The detonation combustor includes several detonation tubes (2), igniter (3), jet pipe (4), jet stream propagates pipe (5) and high pressure occurs Device (6)；Several detonation tubes (2) are propagated pipe (5) by jet stream and are connected with high pressure generator (6) perforation；Detonation tube (2) one end connects Pinking chamber inlet (1) is used as entrance, and the other end is sequentially connected with igniter (3) and jet pipe (4), and igniter (3) and jet pipe (4) are Positioned at one end of detonation tube (2) airflow downstream；Gas current divider and gaseous mixture current divider is isolated respectively to detonation tube (2) and high pressure It is filled with isolation gas and explosive gaseous mixture in raw device (6)；After high pressure generator (6) igniting, inside forms multistage detonation wave, generates high Warm high pressure gas propagates pipe (5) by jet stream and leads to igniter (3), causes igniter (3) to be lighted a fire, and in detonation tube (2) interior shape At detonation wave, detonation wave is inversely propagated up to detonation tube (2) entrance；The high temperature and high pressure gas that detonating combustion generates passes through jet pipe (4) it is sprayed after accelerating.

2. a kind of pulse-knocking engine system of the big hot-fluid igniting in rear end as described in claim 1, which is characterized in that described High pressure generator (6) is by high pressure generator entrance (6-1), spark plug (6-2), detonator (6-3), two level detonation tube (6-4), outside Shell (6-5), high pressure generator export (6-6) composition；High pressure generator entrance (6-1) and spark plug (6-2) are mounted on detonation Pipe stretches out one end of outer housing (6-5), and detonator (6-3) is nested in two level detonation tube (6-4), and two level detonation tube (6-4) is embedding It is sleeved in outer housing (6-5).

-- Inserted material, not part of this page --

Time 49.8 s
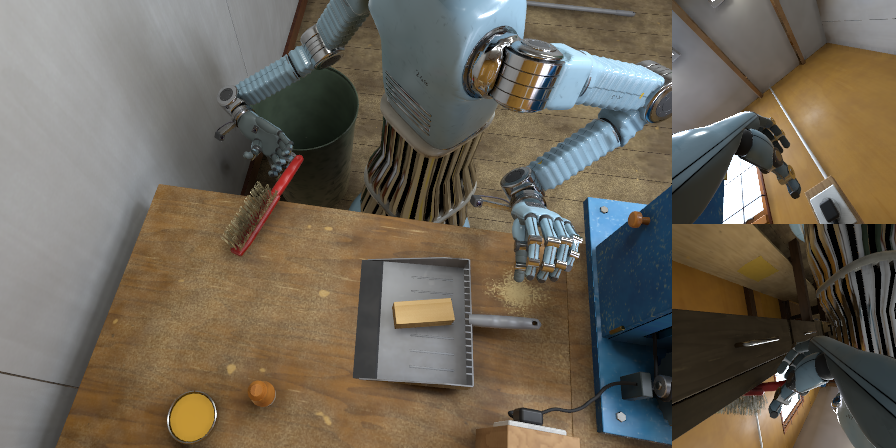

3. a kind of pulse-knocking engine system of the big hot-fluid igniting in rear end as described in claim 1, which is characterized in that described Igniter (3) generally column is provided with through-hole on outer wall as igniter entrance (3-1), a ring is circumferentially provided on inner wall Shape slot, as steady flame slot (3-2), inner wall axis direction has fusiform structure (3-3) for reflected shock wave, forms igniting hot spot.

4. a kind of pulse-knocking engine system of the big hot-fluid igniting in rear end as claimed in claim 3, which is characterized in that described Igniter entrance (3-1) axis is vertical with igniter (3) axis, tangent with steady flame slot slot bottom inner wall.